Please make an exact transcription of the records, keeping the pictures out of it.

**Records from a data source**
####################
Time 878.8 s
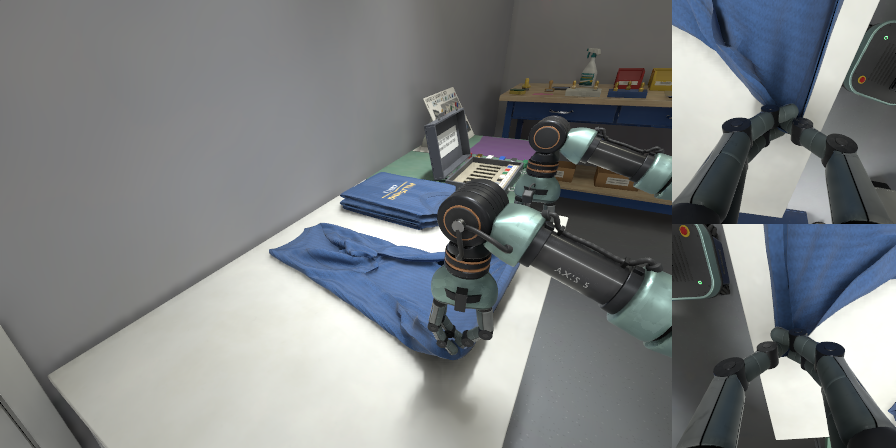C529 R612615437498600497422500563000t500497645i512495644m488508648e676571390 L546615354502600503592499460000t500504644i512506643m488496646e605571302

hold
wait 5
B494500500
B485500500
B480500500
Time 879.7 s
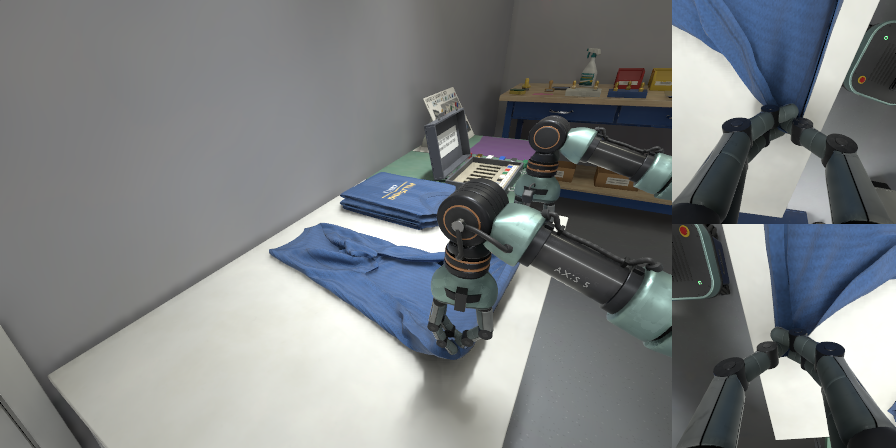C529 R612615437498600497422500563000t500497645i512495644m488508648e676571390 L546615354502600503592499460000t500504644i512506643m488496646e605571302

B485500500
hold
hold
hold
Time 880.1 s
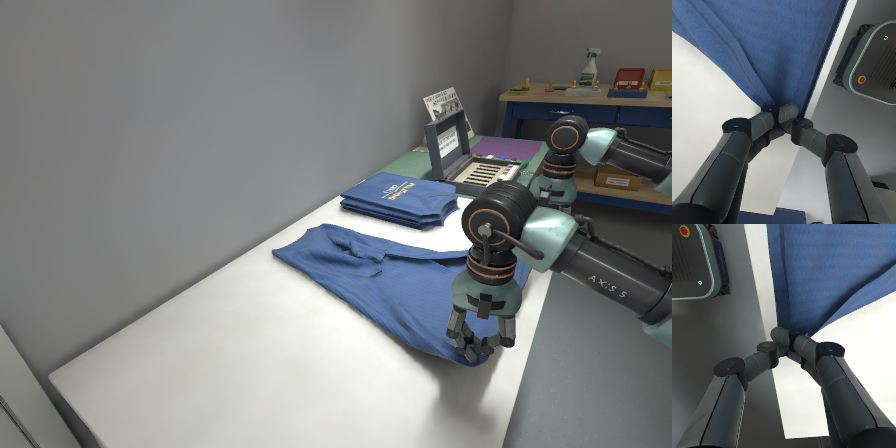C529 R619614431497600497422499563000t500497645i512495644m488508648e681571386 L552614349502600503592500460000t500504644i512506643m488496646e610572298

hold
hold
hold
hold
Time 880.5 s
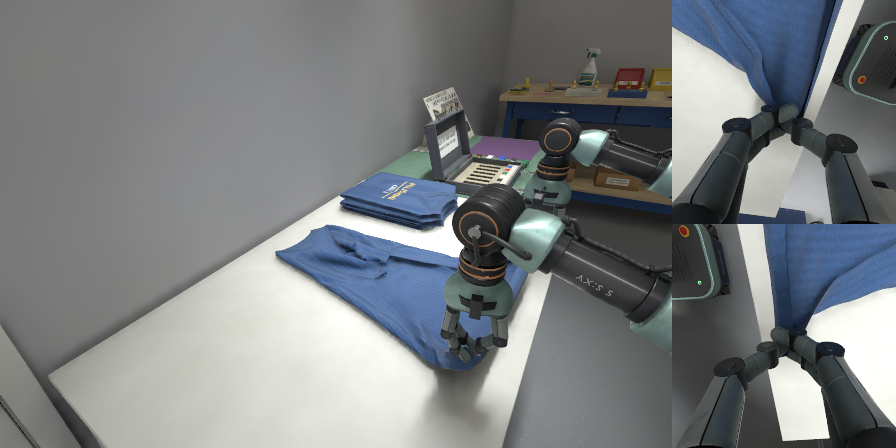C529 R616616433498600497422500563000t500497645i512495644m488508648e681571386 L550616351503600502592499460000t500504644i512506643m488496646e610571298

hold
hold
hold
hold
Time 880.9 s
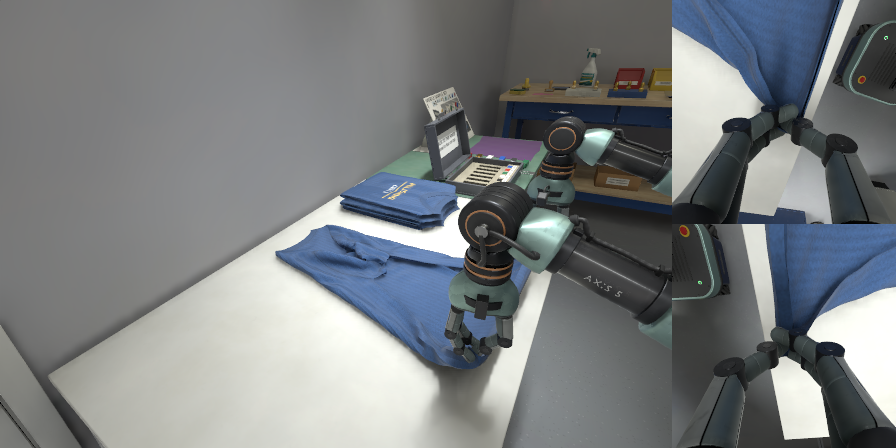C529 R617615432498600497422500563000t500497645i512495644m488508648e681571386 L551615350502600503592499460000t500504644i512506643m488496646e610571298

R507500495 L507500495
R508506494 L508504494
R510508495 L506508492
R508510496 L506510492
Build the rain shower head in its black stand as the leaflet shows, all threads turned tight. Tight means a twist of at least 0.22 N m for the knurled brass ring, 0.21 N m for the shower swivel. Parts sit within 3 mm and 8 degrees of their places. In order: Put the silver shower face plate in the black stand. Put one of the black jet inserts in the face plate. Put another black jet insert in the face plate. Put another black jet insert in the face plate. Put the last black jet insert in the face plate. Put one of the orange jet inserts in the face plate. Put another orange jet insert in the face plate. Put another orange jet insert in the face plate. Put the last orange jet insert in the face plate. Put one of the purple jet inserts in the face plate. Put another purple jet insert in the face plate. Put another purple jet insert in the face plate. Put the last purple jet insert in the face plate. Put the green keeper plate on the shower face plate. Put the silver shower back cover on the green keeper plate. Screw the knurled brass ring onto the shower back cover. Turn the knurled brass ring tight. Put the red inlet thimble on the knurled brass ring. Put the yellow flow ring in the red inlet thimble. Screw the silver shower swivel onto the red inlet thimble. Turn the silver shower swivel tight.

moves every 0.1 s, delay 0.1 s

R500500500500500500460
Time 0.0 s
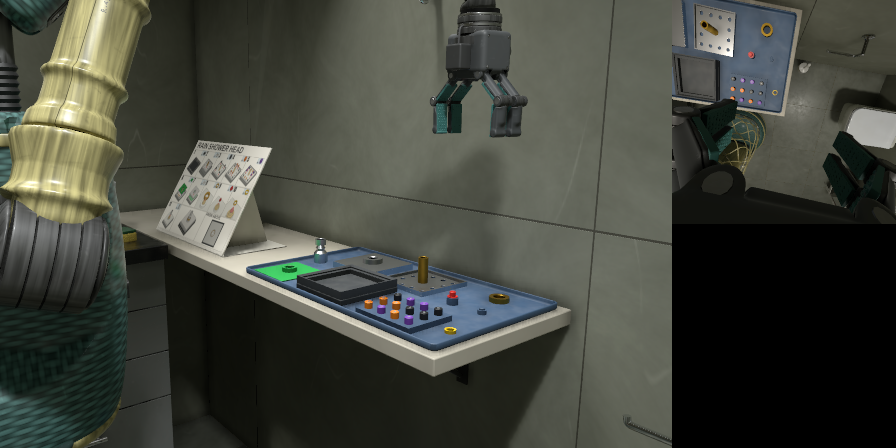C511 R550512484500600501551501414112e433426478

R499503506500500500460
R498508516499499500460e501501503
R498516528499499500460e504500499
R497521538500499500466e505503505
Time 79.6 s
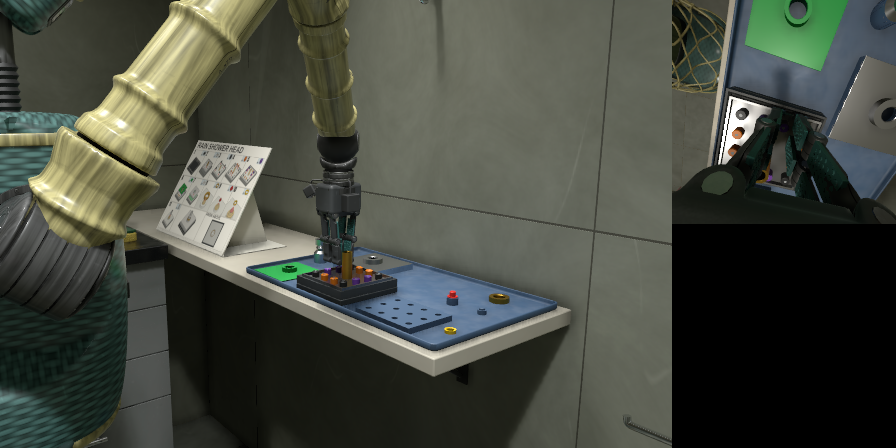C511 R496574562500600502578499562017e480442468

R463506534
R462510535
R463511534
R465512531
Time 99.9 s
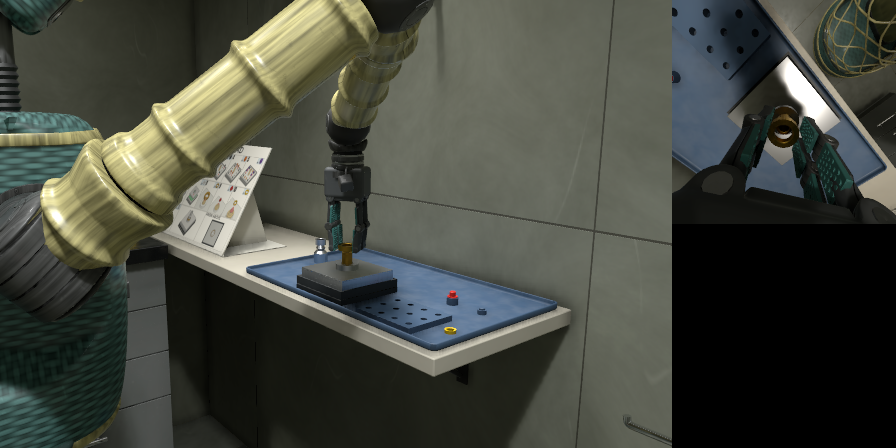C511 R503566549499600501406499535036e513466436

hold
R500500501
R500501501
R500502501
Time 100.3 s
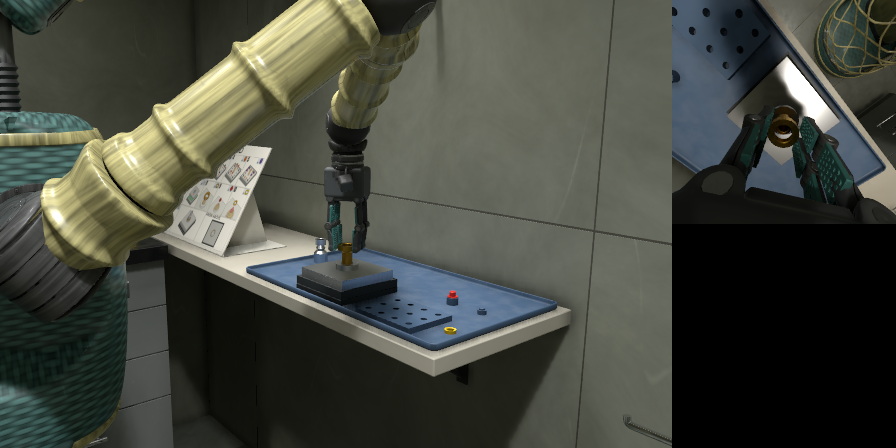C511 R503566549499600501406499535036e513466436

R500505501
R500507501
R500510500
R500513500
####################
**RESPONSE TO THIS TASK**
Time 878.8 s
C529 R612615437498600497422500563000t500497645i512495644m488508648e676571390 L546615354502600503592499460000t500504644i512506643m488496646e605571302

hold
wait 5
B494500500
B485500500
B480500500
Time 879.7 s
C529 R612615437498600497422500563000t500497645i512495644m488508648e676571390 L546615354502600503592499460000t500504644i512506643m488496646e605571302

B485500500
hold
hold
hold
Time 880.1 s
C529 R619614431497600497422499563000t500497645i512495644m488508648e681571386 L552614349502600503592500460000t500504644i512506643m488496646e610572298

hold
hold
hold
hold
Time 880.5 s
C529 R616616433498600497422500563000t500497645i512495644m488508648e681571386 L550616351503600502592499460000t500504644i512506643m488496646e610571298

hold
hold
hold
hold
Time 880.9 s
C529 R617615432498600497422500563000t500497645i512495644m488508648e681571386 L551615350502600503592499460000t500504644i512506643m488496646e610571298

R507500495 L507500495
R508506494 L508504494
R510508495 L506508492
R508510496 L506510492
Build the rain shower head in its black stand as the leaflet shows, all threads turned tight. Tight means a twist of at least 0.22 N m for the knurled brass ring, 0.21 N m for the shower swivel. Parts sit within 3 mm and 8 degrees of their places. In order: Put the silver shower face plate in the black stand. Put one of the black jet inserts in the face plate. Put another black jet insert in the face plate. Put another black jet insert in the face plate. Put the last black jet insert in the face plate. Put one of the orange jet inserts in the face plate. Put another orange jet insert in the face plate. Put another orange jet insert in the face plate. Put the last orange jet insert in the face plate. Put one of the purple jet inserts in the face plate. Put another purple jet insert in the face plate. Put another purple jet insert in the face plate. Put the last purple jet insert in the face plate. Put the green keeper plate on the shower face plate. Put the silver shower back cover on the green keeper plate. Screw the knurled brass ring onto the shower back cover. Turn the knurled brass ring tight. Put the red inlet thimble on the knurled brass ring. Put the yellow flow ring in the red inlet thimble. Screw the silver shower swivel onto the red inlet thimble. Turn the silver shower swivel tight.

moves every 0.1 s, delay 0.1 s

R500500500500500500460
Time 0.0 s
C511 R550512484500600501551501414112e433426478

R499503506500500500460
R498508516499499500460e501501503
R498516528499499500460e504500499
R497521538500499500466e505503505
Time 79.6 s
C511 R496574562500600502578499562017e480442468

R463506534
R462510535
R463511534
R465512531
Time 99.9 s
C511 R503566549499600501406499535036e513466436

hold
R500500501
R500501501
R500502501
Time 100.3 s
C511 R503566549499600501406499535036e513466436

R500505501
R500507501
R500510500
R500513500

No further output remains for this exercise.